Step 2: the feature of extracting multi-level multiple dimensioned point set
(1) extraction of the feature based on point
First, the supporting zone of every in defining point cloud.Set N
p={ q|q is the k of p
2in individual neighbor point one } as the supporting zone of some p.In order to guarantee supporting zone mid point distribution homogeneous, k
2can not get too large, too large k
2can cause N
pin point fall on different objects or the different piece of object, k
2can not get too littlely, too little meeting causes for the point of feature extraction very little, is difficult to obtain stable feature.
Defined after supporting zone, used feature and spin figure based on eigenwert to be described the feature of a point.Eigenvalue λ
1, λ
2, λ
3(λ
1> λ
2> λ
3) be by solving covariance matrix C below
pobtain.
In above formula (1),
set N
pmiddle center a little.
The span of the eigenwert that different covariance matrixes obtain is different, for the ease of comparing these eigenwerts, need to be normalized it.
λ
i=λ
i/∑
iλ
i i=1,2,3 (2)
After having obtained eigenwert, calculate the feature based on eigenwert and build the vectorial F that forms one 6 dimension
eigen,
F
eigenin feature based on the eigenwert full variance of representative structure tensor, the anisotropy of structure tensor, the plane of structure tensor, spherical structure tensor, structure tensor Characteristic Entropy and linear structure tensor successively.
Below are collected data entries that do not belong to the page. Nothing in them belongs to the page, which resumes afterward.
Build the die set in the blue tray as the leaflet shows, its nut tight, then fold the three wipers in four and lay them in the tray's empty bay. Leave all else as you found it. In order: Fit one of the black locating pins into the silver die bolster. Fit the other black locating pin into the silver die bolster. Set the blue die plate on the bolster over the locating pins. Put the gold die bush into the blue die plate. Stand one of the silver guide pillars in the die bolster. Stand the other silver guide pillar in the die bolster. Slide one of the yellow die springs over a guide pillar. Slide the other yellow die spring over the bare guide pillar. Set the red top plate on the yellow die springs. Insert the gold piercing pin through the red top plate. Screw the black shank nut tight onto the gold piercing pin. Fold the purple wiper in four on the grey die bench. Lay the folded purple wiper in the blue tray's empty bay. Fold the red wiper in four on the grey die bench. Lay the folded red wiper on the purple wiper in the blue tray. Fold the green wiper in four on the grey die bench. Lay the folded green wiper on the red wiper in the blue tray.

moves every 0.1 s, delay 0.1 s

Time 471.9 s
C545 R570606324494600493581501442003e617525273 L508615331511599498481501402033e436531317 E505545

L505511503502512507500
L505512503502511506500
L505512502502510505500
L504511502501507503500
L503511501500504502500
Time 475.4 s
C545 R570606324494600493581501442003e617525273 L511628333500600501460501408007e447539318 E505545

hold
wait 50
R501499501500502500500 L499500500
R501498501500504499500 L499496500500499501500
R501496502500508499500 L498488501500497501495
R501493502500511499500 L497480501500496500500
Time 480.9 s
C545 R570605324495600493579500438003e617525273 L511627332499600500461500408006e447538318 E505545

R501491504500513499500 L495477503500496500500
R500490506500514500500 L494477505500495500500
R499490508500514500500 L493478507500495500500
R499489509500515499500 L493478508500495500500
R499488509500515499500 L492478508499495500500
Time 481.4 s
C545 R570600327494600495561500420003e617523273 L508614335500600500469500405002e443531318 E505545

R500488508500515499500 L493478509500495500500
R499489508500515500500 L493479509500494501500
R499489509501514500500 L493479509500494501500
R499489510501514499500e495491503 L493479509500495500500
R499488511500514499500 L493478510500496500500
Spin figure is used for asking for a large amount of shape facilities of some peripheral regions in scene, and it expresses three-dimensional information by 2 dimension histogram distribution.Adopt the normal vector of a point as the turning axle of spin figure.Then, a some p in supporting zone calculates its coordinate in spin figure according to formula (4).Obtain each three-dimensional point and corresponded to after spin figure coordinate, completed a three-dimensional point to the conversion of point on spin figure.
In formula (4), x represents that three-dimensional point is at the coordinate of spin figure x axle, and y represents that three-dimensional point is at the coordinate of spin figure y axle, and q represents the three-dimensional coordinate that q is ordered, and p represents the three-dimensional coordinate that p is ordered, and n represents the normal vector that p is ordered.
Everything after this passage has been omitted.